You are here
There is an outstanding invitation from President George W. Bush Jr. to the United Kingdom, and other allies, to join the United States in a Global Ballistic Missile System. So far, Tony Blair has made no response, or at least, if he has, the nature of the response has not been made public. Many believe that, if there has been a response, it is along the lines of: “Ask me again after the election.” There is, however, a widespread belief that, at official level, discussions about how any deal might be done have been going on between the UK and the US for many months. Last Autumn, there was a flurry of press speculation, soon dampened down, that officials had indeed agreed a deal to place interceptor missiles in the UK.
The widely held view in the UK is that, unless missile defence comes for free – as part of a quid pro quo arrangement with the US – we could probably not afford it. Beyond this, there is even a view that the UK does not really need it. The ballistic missile threat to UK interests is perceived in the UK to be relatively less severe, certainly less of a priority, than other threats to national security, and far less of a problem requiring attention than in the US. Where a potential threat is recognized – to our troops deployed in theatre – the UK is prepared to shelter under a US supplied umbrella (in the short term) and perhaps to look to NATO later. Geoff Hoon has admitted as much, when mentioning missile defence in the same breath as role sharing.
Missile defence is not yet a serious political issue in the UK. Apart from the arms proliferation and peace community, who objected strongly, but with little effect, both to the US withdrawal from the ABM Treaty and to the UK’s agreement in 2003 to allow the use of Fylingdales by the US for missile defence purposes, there is no anti-missile defence constituency in Britain. The Conservative Party is strongly in favour. The Liberal Democrats are against, but subdued. In the public arena, however, the level of understanding of the issues – in the media and the political parties – is pretty low. While it is true to say that there is only minimal debate on missile defence in the UK, what is still surprising is that there is no public support from any branch of the Armed Services. None of the Services lay claim to missile defence, and none wishes to give up anything to own it. The tone of the public debate could – and probably would – change if and when the UK was to proceed with a BMD programme. For instance, should the government agree to locate an interceptor site on UK territory, the reaction could become as significant as the opposition to cruise missiles at Greenham Common and Molesworth in the 1980s.

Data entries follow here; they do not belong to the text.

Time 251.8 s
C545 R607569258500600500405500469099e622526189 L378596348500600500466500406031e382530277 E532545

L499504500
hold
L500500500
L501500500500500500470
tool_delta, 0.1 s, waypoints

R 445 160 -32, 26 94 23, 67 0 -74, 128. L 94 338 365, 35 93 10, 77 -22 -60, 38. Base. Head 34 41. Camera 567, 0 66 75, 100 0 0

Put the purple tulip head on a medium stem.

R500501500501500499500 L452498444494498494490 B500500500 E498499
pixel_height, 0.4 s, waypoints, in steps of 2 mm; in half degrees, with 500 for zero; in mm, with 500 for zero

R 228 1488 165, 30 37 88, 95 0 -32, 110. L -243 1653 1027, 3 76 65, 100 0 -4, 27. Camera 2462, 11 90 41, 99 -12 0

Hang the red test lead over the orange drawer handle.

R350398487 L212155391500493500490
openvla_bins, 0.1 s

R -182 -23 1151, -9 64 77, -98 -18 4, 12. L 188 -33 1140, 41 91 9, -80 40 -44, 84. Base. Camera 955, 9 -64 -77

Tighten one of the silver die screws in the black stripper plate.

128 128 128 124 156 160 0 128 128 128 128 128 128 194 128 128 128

Alongside the political implications of a US-led missile defence programme, the other major issue for the UK BMD debate is cost. There has neither been any information, nor much speculation, as to the likely cost of a BMD system for the UK. Moreover, the defence budget has no allowance for a missile defence procurement. Arguably, the cost bracket lies between £0.5 billion and several billion, depending enormously on assumptions and weapon system type and effectiveness. The largest uncertainty is to what extent the cost might be shared, either with the US, NATO or with a European grouping of nations.
So will the election prove to be a turning point for the UK and missile defence? Will President Bush renew his offer? Will he demand that we pay for it? Or might we get it for nothing, as pay-off for political support rendered?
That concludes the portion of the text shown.